Finalmente, y después de un tiempo significativo, comenzaremos a consagrar en
nuestras leyes este respeto, y así proteger esa dignidad en todos.
Este año celebramos el vigésimo quinto año de la
encíclica de San Juan Pablo II, El Evangelio de la vida. En esa carta
nos exhortó a desmantelar la cultura de la muerte para volver a construir una
cultura de la vida. Vivió los horrores de la Alemania nazi. Vio que esos
horrores no comenzaron con leyes que consagraban el derecho al asesinato en
masa mediante una cámara de gas. Vio, más bien, que comenzaron cuando la falta
de respeto de la gente por la dignidad inherente de otro comenzó a consagrarse
en la cultura. La "cultura de la muerte", por lo tanto, no es la
cultura que permite el asesinato en masa, porque eso es solo su efecto. Más
bien, la "cultura de la muerte" es la cultura que tolera que un grupo
de personas trate a otro grupo de manera irrespetuosa, una en la que se tolera
el chisme, el escándalo y la difamación, ya que estos horrores "más
pequeños" son las piedras fundamentales que hacen los horrores mayores (como
el holocausto y el aborto) posible. Mientras nos esforzamos con entusiasmo por
elegir líderes gubernamentales que trabajarán para redactar y promulgar leyes
que respeten toda la vida humana, no olvidemos que también debemos trabajar
dentro de nuestras propias vidas para erradicar cualquier actitud o tendencia a
tratar a quienes nos rodean de manera irrespetuosa.

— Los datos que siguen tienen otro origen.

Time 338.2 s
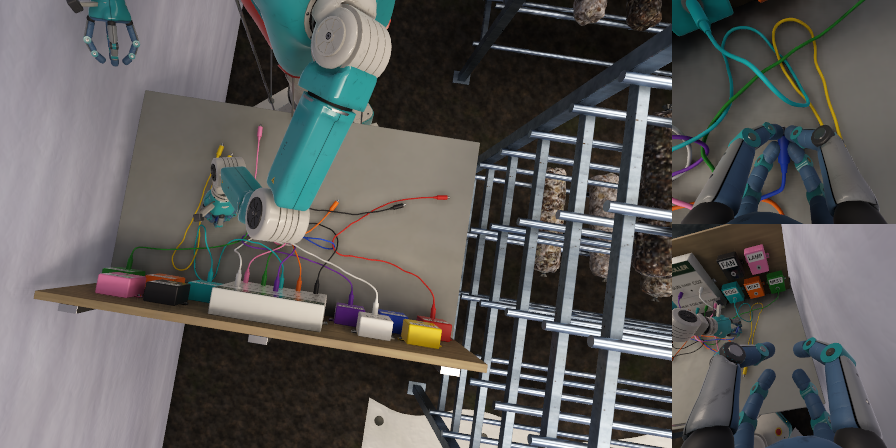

Esto, por supuesto, comienza con gratitud: gratitud
por el don de la vida que Dios nos ha dado y gratitud por la mayordomía que nos
ha dado para usar esta vida para el bien, que es la construcción de su reino.
¿Qué mejor lugar para renovar nuestro compromiso con la gratitud que aquí, en
la Eucaristía: nuestro sacrificio de acción de gracias a Dios? Al hacer nuestro
regalo de alabanza y acción de gracias hoy, seamos especialmente conscientes
del regalo de Dios de nuestras vidas y la mayordomía que viene con él.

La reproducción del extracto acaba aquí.